A Feast Aquatic, 7 Floors Up

Unkai at the Grand: Amid kimonos, fountains and sleek bamboo, you realize that humans are meant to eat fish

“Dark green semi-circular place settings and a modest arrangement of bright green herbs greeted us at our table.” | Photo: Werner Krug

With Japanese dining, presentation is half the battle. Kimono-clad personnel, fountains springing from unknown sources and a sleek, bamboo-studded interior gave an alluring idea of what was to come at Unkai, seven floors above the lobby of Vienna’s Grand Hotel. The brightness of the main dining room, beaming from trendy glass-paper fixtures above each table, was a wakeup call at 18:30 on a gray Saturday evening.

Across the aisle, rain streamed down the slanted windows that – in normal autumn weather – would have afforded a gorgeous view of the 1st district. Dark green semi-circular place settings and a modest arrangement of bright green herbs greeted us at our table, set against a wall of granite slabs. Several early birds enjoyed sushi on an elevated section behind us, which boasted all-white tables and chairs that contrasted ours in dark brown-on-white, a theme that was strategically tossed back and forth across the room.

Two rather modest fixed course menus caught our eye at first, both from the Kaiseki page of the menu. Maybe it was the excess of sushi and sashimi offered on both. But for the sake of variety, I went for the ‘Casual Zui-un’ menu, which had less raw fish and more warm dishes, which promised to bring with it the delights of table-side preparation. Though we weren’t sitting at the Teppanyaki tables – where chefs prepare meals before your eyes complete with knife twirling and food tossing – we had already seen several elaborate cooking devices make their way to other tables in our section. The warm dishes could not be passed up.

Kaiseki claimed to be a traditional Japanese multi-course medley, seasonally selected and full of ‘artistic presentation.’ The first course of my choice, the ‘Casual Zui-un,’ was oysters with Unkai dressing, a thin, tart, tomato-based chili sauce that could be added at will to the raw oysters. The Sushi Kaiseki, the raw fish-laden choice of my companion, commenced with a large herb-coated prawn accompanied by a sweetened pumpkin paste (in the mould of a pumpkin) and a salt-cured tuna wedge. The dishes were tiny, but luckily we were in for five more, so on to the next.
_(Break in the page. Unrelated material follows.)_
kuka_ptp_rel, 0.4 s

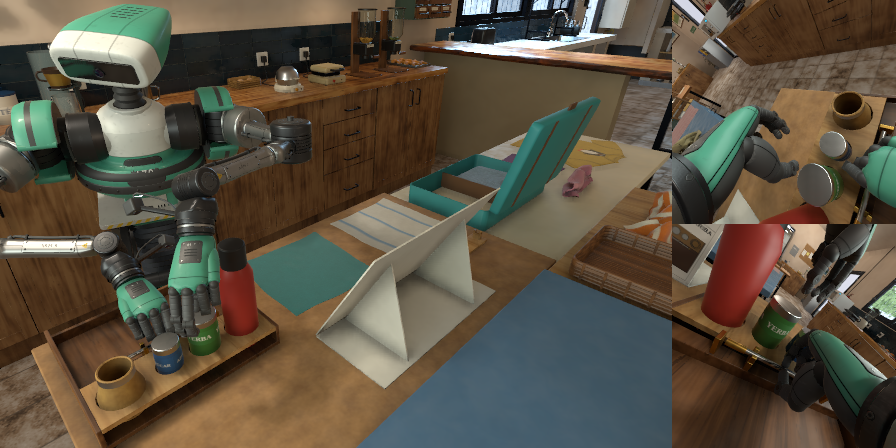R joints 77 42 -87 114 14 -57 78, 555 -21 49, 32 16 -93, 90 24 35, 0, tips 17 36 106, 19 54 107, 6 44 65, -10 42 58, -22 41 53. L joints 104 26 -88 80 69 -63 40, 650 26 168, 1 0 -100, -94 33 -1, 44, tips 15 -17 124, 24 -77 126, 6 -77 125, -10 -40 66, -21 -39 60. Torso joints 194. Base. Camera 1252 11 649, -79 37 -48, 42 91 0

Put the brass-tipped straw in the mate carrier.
Temari-sushi of mackerel and smoked salmon, which were served in a lidded ceramic bowl and on balls rather than slabs of rice, came with the Zui-un. For the other, a sashimi mix of grand surprises: halibut, sea bass, tuna, salmon, shrimp, squid, octopus and sea urchin.

This is where the genius of Unkai shone through. Aside from the fact that the salmon and tuna possessed an unutterable tenderness, the others – normally not thought of as sushi quality – were unexpectedly tasty. The halibut and sea bass had an almost buttery texture, and the squid and octopus, for the first time in my sushi-eating existence, lacked that pesky rubbery consistency. Instead of battling through the toughness, the real flavor of the cephalopods came through. The raw shrimp was sticky and pasty, and the sea urchin manifest itself as a pleasantly salty mound of goo.

It was hard to tell if it was the freshness of the fish or the particular quality and cut, but at these moments one realizes that humans were meant to be fish eaters. No sauce, no spice – just fish, and it was blissful.

The next course of the Zui-un would be the first warm meal, and it would not disappoint. The clear soup with Shimofur beef aspic was delivered in what looked like something from a high school chemistry class. After the waitress lit an invisible wick, pressure forced broth from the bottom of a glass flask to an upper bulb filled with shitake mushrooms, which then mysteriously returned to its source and was then poured into my bowl. The mushroom-infused broth was intense, but the taste of my companion’s was superior still: Grilled butterfish with miso paste, which combined the sweetness of the soy paste with a char-grilled aftertaste, and all on a butterfish filet that melted in your mouth.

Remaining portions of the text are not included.